# Wanted : for more formulas to find the area of a triangle?

I know some formulas to find a triangle's area, like the ones below.

1. Is there any reference containing most triangle area formulas?

$$s=\sqrt{p(p-a)(p-b)(p-c)} ,p=\frac{a+b+c}{2}\\s=\frac{h_a*a}{2}\\s=\frac{1}{2}bc\sin(A)\\s=2R^2\sin A \sin B \sin C$$ Another symmetrical form is given by :$$(4s)^2=\begin{bmatrix} a^2 & b^2 & c^2 \end{bmatrix}\begin{bmatrix} -1 & 1 & 1\\ 1 & -1 & 1\\ 1 & 1 & -1 \end{bmatrix} \begin{bmatrix} a^2\\ b^2\\ c^2 \end{bmatrix}$$

Expressing the side lengths $a$, $b$ & $c$ in terms of the radii $a'$, $b'$ & $c'$ of the mutually tangent circles centered on the triangle's vertices (which define the Soddy circles) $$a=b'+c'\\b=a'+c'\\c=a'+b'$$gives the paticularly pretty form $$s=\sqrt{a'b'c'(a'+b'+c')}$$ If the triangle is embedded in three dimensional space with the coordinates of the vertices given by $(x_i,y_i,z_i)$ then $$s=\frac{1}{2}\sqrt{\begin{vmatrix} y_1 &z_1 &1 \\ y_2&z_2 &1 \\ y_3 &z_3 &1 \end{vmatrix}^2+\begin{vmatrix} z_1 &x_1 &1 \\ z_2&x_2 &1 \\ z_3 &x_3 &1 \end{vmatrix}^2+\begin{vmatrix} x_1 &y_1 &1 \\ x_2&y_2 &1 \\ x_3 &y_3 &1 \end{vmatrix}^2}$$ When we have 2-d coordinate $$s=\frac{1}{2}\begin{vmatrix} x_a &y_a &1 \\ x_b &y_b &1 \\ x_c &y_c & 1 \end{vmatrix}$$

In the above figure, let the circumcircle passing through a triangle's vertices have radius $R$, and denote the central angles from the first point to the second $q$, and to the third point by $p$ then the area of the triangle is given by: $$s=2R^2|\sin(\frac{p}{2})\sin(\frac{q}{2})\sin(\frac{p-q}{2})|$$

• $A=\frac{abc}{4R}$ Jul 23, 2015 at 18:43
• $\iint_{\mathrm{Triangle}}1\,dx\,dy$. :-) Jul 23, 2015 at 18:44
• Is it possible to make reference sheet ,by this (or like this ) question ? Jul 23, 2015 at 18:45
• "Przemysław Scherwentke" what about single integral ? Jul 23, 2015 at 18:51
• @daryakhosrotash Sure, $\int_{bTriangle} xdy$ follows from his formula by Stoke's theorem. Jul 23, 2015 at 20:38

Vectors: The area of a parallelogram embedded in a three-dimensional Euclidean space can be calculated using vectors. Let vectors $AB$ and $AC$ point respectively from $A$ to $B$ and from $A$ to $C$. The area of parallelogram ABDC is then $$\left|AB \times AC\right|$$ so that the area of a triangle is half of this, giving $$A_{\text{triangle}} = \frac{1}{2} |AB \times AC|.$$

Pick's Theorem: $$A_{\text{triangle}} = i + \frac{b}{2} - 1$$ where $i$ is the number of internal lattice points of a triangle and $b$ is the number of lattice points lying on the border of the triangle. As per mathlove: We require that all the triangle's vertices are on lattice points.

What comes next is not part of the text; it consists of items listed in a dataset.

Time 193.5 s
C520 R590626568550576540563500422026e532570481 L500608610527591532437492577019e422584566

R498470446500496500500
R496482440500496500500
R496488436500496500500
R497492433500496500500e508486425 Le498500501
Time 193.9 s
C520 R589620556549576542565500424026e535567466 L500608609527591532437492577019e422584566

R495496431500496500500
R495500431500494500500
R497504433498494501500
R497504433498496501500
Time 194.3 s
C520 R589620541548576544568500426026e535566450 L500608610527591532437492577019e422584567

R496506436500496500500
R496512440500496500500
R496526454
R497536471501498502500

• I've never seen this Pick's theorem before. Very cool! (and it might actually be useful for something i'm working on) Jul 23, 2015 at 19:04
• @PaddlingGhost en.wikipedia.org/wiki/Pick%27s_theorem - it's actually quite fascinating and I've seen it talked about mainly on mathoverflow, which makes me think it's very high-level. Enjoy the link! :-) Jul 23, 2015 at 19:06
• @Zain Patel in fact, Pick's theorem has a very elementary proof.
– qwr
Jul 23, 2015 at 20:36
• Note that when the points are defined by coordinates, the cross-product formula is very simple, fast and robust and consequently commonly used. Jul 24, 2015 at 4:03
• @Zain thanks for the link! Aug 26, 2015 at 7:49

A two part paper by Marcus Baker (1849-1903) in vols. 1 and 2 of the Annals of Mathematics, readily available online, gives $110$ such formulae (warning: the Wikipedia article on triangles states that some of them are erroneous).

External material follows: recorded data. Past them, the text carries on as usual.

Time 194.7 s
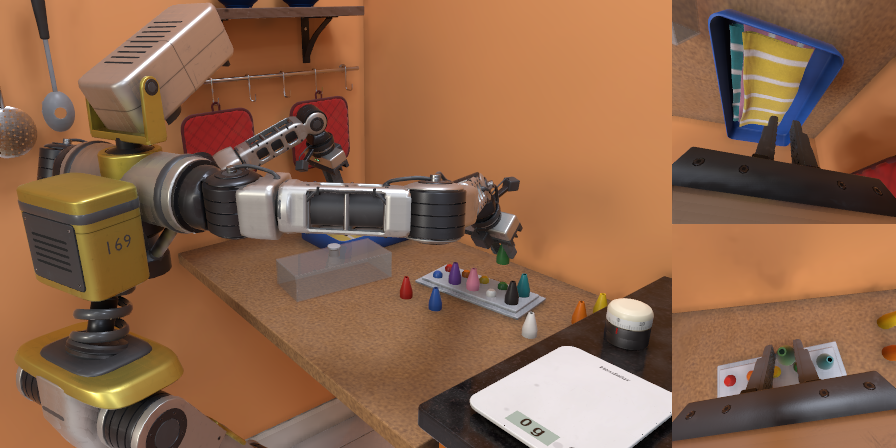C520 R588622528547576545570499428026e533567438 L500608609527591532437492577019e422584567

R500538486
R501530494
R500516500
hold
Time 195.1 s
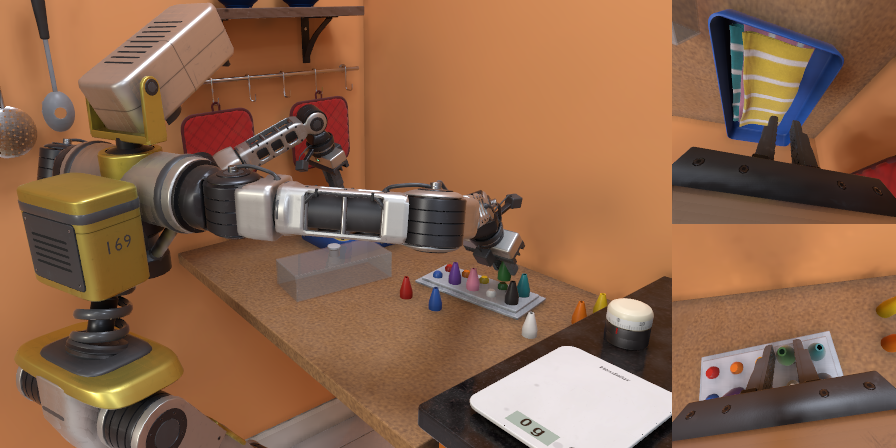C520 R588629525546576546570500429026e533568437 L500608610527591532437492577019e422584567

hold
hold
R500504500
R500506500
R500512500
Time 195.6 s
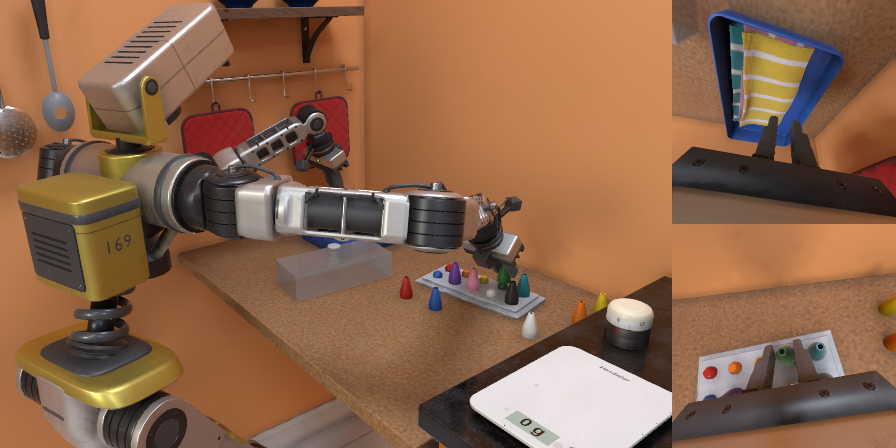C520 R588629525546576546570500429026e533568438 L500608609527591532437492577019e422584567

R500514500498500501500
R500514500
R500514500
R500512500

A collection of formulae for the area of a plane triangle] [Part 1], Annals of Mathematics (1) 1 #6 (January 1885), 134-138. JSTOR link google-books link archive.org link

A collection of formulae for the area of a plane triangle [Part 2], Annals of Mathematics (1) 2 #1 (September 1885), 11-18. JSTOR link google-books link archive.org link

Added as an edit since I can't comment. The links to these articles have been given above. While I'm at it, here is a systematic way to derive these formulae and even find your own new ones. Without loss of generality, one can assume that the vertices are $A=(0,0)$, $B=(1,0)$ and $C=(p,q)$. One can then spend a pleasant hour computing the metric quantities involved in the identities (side lengths, trigonometric functions of the angles, lengths of medians, angle bisectors, altitudes ....) in terms of $p$ and $q$. This reduces the problem to showing that an expression in these variables reduces to $\frac q 2$ or, after squaring, to $\frac{q^2} 4$. This can often be done by hand---in cases of emergency, one can use mathematica.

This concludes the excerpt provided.